Hingga Kamis pukul 05.00 WIB, BMKG telah mencatat sebanyak 3.394 kali gempa susulan. Sebanyak 26 di antaranya memiliki magnitudo di atas lima, dengan 99 kejadian terasa oleh masyarakat di wilayah setempat.
Kondisi di lapangan menunjukkan peningkatan urgensi penanganan bencana. BNPB melaporkan total pengungsi mencapai 59.647 jiwa, dengan konsentrasi terbanyak berada di Kabupaten Manggarai yang mencapai 20.333 jiwa yang kini berada di pengungsian.
Dinamika Gempa Susulan
Berdasar data sementara, gempa susulan di wilayah Flores diperkirakan masih akan terus terjadi dalam tiga hingga empat minggu ke depan. Masyarakat diimbau untuk selalu tetap tenang namun waspada.
Direktur Gempa Bumi dan Tsunami BMKG, Wijayanto, dalam keterangannya di Jakarta pada Rabu (19/8/2026), menegaskan pentingnya kewaspadaan ekstra terhadap potensi gempa susulan yang masih mungkin terjadi sewaktu-waktu di wilayah Flores.

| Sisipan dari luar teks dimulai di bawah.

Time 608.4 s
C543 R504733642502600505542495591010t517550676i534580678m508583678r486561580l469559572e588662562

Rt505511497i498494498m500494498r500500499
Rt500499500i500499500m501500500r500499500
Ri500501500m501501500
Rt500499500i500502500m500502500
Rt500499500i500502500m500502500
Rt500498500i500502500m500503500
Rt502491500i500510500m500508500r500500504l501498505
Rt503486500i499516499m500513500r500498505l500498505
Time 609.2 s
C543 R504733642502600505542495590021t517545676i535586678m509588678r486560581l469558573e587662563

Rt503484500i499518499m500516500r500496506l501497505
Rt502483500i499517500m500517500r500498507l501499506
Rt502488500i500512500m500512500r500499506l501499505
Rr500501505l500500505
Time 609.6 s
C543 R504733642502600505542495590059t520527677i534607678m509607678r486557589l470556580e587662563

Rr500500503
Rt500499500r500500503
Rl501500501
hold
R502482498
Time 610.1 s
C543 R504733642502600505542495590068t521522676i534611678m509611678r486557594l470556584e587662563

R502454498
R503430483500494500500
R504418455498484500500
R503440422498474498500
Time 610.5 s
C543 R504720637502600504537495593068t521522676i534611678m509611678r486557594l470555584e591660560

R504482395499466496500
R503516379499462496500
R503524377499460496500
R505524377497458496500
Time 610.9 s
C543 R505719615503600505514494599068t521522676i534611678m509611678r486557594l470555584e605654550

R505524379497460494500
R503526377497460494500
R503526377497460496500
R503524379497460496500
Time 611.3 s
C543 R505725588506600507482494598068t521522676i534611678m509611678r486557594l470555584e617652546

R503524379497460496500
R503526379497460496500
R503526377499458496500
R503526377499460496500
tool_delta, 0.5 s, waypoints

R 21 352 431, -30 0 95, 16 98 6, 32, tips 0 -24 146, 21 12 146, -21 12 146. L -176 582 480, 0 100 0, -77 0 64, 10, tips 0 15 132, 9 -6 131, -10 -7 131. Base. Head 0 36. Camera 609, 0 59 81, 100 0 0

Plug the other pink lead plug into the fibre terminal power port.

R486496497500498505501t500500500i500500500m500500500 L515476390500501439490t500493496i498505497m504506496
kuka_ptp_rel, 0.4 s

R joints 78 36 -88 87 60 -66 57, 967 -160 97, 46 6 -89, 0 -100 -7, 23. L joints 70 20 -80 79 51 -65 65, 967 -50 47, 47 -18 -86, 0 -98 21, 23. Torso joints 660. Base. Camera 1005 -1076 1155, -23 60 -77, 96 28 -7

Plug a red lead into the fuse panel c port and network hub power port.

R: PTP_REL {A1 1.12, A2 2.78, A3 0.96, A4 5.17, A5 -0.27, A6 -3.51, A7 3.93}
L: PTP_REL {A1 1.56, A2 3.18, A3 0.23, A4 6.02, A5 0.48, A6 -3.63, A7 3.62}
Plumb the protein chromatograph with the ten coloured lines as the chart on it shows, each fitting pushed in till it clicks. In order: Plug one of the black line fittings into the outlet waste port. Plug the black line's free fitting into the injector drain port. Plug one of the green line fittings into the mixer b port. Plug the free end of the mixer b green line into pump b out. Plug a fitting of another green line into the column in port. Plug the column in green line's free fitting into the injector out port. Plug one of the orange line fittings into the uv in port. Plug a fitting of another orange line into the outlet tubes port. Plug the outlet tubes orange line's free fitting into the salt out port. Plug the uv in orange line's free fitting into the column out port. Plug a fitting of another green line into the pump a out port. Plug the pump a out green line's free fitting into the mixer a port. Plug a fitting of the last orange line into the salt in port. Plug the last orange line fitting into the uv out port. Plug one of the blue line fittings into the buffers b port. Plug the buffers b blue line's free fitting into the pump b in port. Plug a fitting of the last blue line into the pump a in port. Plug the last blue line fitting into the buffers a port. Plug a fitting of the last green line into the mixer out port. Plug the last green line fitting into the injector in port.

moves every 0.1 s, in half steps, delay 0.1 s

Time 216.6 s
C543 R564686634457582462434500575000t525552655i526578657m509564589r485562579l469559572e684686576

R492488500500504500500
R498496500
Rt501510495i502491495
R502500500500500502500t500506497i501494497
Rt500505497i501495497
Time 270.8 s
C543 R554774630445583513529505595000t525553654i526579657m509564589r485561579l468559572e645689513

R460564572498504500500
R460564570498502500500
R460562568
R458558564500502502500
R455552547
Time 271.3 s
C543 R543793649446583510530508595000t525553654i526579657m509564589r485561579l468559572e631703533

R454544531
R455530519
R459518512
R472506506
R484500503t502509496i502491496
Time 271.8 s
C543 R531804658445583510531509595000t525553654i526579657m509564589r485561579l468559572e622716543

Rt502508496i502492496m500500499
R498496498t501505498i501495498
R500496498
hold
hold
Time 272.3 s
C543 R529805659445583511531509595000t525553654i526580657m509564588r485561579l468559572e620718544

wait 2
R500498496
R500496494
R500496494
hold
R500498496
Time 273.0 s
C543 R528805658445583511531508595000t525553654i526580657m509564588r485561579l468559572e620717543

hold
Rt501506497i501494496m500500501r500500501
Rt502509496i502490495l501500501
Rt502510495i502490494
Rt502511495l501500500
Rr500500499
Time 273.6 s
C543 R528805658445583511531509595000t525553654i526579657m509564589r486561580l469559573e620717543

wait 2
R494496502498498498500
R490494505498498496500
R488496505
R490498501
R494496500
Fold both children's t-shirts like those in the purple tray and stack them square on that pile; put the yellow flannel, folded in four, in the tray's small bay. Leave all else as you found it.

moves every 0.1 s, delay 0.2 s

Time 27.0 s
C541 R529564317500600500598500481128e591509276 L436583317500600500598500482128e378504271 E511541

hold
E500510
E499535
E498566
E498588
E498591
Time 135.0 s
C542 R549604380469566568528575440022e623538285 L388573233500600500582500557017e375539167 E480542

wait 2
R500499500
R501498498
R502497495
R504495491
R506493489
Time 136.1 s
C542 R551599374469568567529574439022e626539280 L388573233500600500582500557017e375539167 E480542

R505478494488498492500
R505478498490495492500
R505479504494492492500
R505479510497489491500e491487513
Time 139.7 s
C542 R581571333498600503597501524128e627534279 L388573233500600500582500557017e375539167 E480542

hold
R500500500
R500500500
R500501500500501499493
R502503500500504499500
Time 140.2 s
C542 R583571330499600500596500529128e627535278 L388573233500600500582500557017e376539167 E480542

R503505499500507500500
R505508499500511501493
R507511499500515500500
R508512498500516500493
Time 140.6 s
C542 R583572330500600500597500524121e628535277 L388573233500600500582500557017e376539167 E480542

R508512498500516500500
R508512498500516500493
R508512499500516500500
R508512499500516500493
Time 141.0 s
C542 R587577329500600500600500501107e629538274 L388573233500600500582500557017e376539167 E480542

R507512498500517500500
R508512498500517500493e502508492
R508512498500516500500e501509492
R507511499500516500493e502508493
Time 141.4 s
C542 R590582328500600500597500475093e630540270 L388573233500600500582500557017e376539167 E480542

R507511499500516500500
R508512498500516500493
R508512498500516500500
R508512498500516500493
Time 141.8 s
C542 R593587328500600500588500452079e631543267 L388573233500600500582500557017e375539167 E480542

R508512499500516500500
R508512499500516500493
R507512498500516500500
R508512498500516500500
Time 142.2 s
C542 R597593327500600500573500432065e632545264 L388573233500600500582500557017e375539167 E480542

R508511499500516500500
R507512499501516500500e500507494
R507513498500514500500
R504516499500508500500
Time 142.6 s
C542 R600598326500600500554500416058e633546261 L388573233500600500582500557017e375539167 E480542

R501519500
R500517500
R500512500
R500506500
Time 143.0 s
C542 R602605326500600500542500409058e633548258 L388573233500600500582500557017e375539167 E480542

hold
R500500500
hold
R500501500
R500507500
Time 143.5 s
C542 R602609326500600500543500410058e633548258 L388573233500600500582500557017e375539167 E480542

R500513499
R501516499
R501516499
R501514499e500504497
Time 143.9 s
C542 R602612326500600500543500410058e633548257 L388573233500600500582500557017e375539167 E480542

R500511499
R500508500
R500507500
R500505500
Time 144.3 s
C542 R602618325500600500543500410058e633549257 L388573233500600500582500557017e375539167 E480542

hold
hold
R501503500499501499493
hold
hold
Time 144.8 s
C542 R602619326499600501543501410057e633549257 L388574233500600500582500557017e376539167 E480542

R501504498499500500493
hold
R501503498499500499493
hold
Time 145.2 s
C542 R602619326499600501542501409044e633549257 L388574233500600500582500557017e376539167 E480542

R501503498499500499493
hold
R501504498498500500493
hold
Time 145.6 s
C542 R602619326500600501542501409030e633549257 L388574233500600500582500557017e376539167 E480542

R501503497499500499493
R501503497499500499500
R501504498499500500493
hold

Prioritas Penanganan Kesehatan
Dampak kerusakan fisik melumpuhkan operasional dua rumah sakit dan tiga puskesmas, mendorong Kementerian Kesehatan menetapkan tiga skala prioritas, yakni pelayanan medis segera, rehabilitasi infrastruktur, dan trauma healing bagi para korban.
“Tugas prioritas Kementerian Kesehatan saat tanggap darurat nomor satu adalah pasiennya, bukan fasilitas pelayanannya. Pasiennya nomor satu, sesudah itu baru nomor dua kita perbaiki fasilitas yang rusak,” ujar Menteri Kesehatan Budi Gunadi Sadikin, Selasa (18/8/2026).
Di tengah duka mendalam atas bertambahnya korban jiwa, kita diingatkan kembali akan kerapuhan hidup dan pentingnya solidaritas sesama. Semoga saudara-saudara kita di Flores diberikan ketabahan dan kekuatan dalam menghadapi ujian bencana yang berat ini.